Do you find yourself thinking that your two-year-old is not just terrible, but that he is not your child at all? He is an alien from another planet come to live in your child’s body, perhaps, and the alien does not realize that you and your child usually communicate a lot better than this! Welcome to the world of disequilibrium, a very real and comforting place, if only because you can know that what your child is going through is normal, and that it will pass. Even better, you do have some control over how quickly your child passes through these difficult times. You can also influence your relationship with your child, your child’s character development, and your own sanity!

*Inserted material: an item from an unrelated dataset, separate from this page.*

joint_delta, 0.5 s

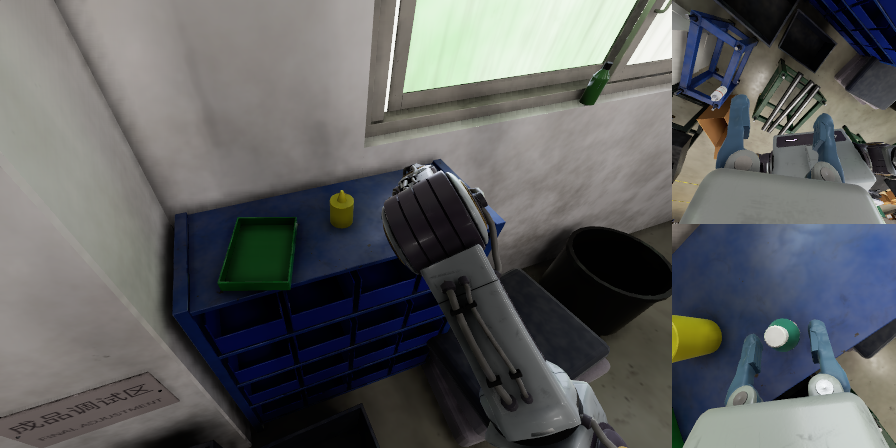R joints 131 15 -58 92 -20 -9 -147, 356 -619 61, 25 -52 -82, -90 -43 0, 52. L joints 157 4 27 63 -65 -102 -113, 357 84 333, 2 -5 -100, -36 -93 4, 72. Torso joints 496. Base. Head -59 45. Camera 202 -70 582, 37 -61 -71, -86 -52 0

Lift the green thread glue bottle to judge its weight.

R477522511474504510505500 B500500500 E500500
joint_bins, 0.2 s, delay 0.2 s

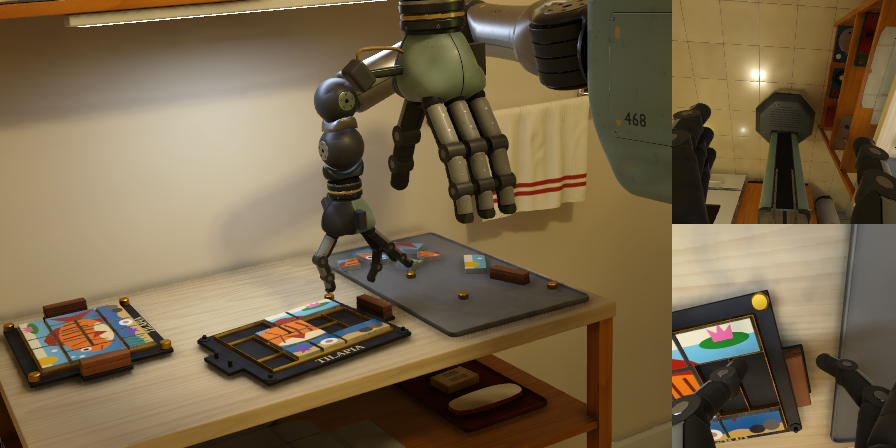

Around two and a half years of age, children go through phenomenal growth not only physically, but also mentally and emotionally. You can tell by his language skills that your child is suddenly thinking hypothetically, sympathizing with others, or creating imaginary friends. This takes much greater leaps in brainpower than your daily decisions on what route to drive to the grocery store. Your toddler is also constantly struggling to find the balance between comfort in your arms and the independence he must grasp in order to continue to grow. The stress of all of these internal struggles amounts to what childcare experts refer to as disequilibruim. As the name implies, imagine feeling unbalanced from morning to night, and it will be easier to see your little one from a more sympathetic perspective.
Reign him in when he screams for freedom. You and your child may both think that when he flails his arms and shouts at you to leave him alone that he needs a few days in the woods, but he doesn’t. With your newfound sympathy for his predicament, calmly enforce your household rules a little more stringently than usual. Your child needs reassurance that what he has learned about the world is true and constant. What helps him regain equilibrium is the same consequence for the same misbehavior, even if it means twenty time outs in one day. Follow up your discipline by twenty loving hugs, and your little alien will quickly learn that rules still apply. He will know that you still love him, and the world will slowly become a less overwhelming place.
Satiate her need for responsibility. You may wonder how it can work to refuse your little adventurer all of the independence she is demanding. It works because you do not refuse her. You find some areas of her life in which she can have more control while still refusing to allow her to play with knives or color on the walls. Place her clothes in drawers or shelves she can reach. Allow her to make choices, but do not overwhelm her. Do not ask, “what do you want to wear,” but rather, “what pajamas do you want to wear,” or “which T-shirt do you want to wear?” Create her own craft drawers that she can access on her own when she wants to color, but with stringent rules on what she will do with those crayons when she chooses to remove them from the drawer! Also, find more ways that your child can help around the house. Let her place dishes in the dishwasher after you rinse them, put some of her clean clothes away, and carry things to their place in the house for you. Sometimes she will refuse, but if you move on as if it is a special privilege, she will soon come to love helping. Her newfound responsibilities will go a long way in calming her, since she will be busy and interested in her new tasks.
Finally, be prepared for more. When you see how quickly your child’s outrageous behavior subsides, do not think that it is over. Disequilibrium will reoccur in most children. Just handle each meltdown with a little extra love and discipline, and you will see the episode subside much more quickly than even you thought possible. The biggest benefits from handling these trying times calmly and thoughtfully will be a trusting relationship between you and your child, and his own self- confidence. Your child can remain loving and respectful while fearlessly exploring his world.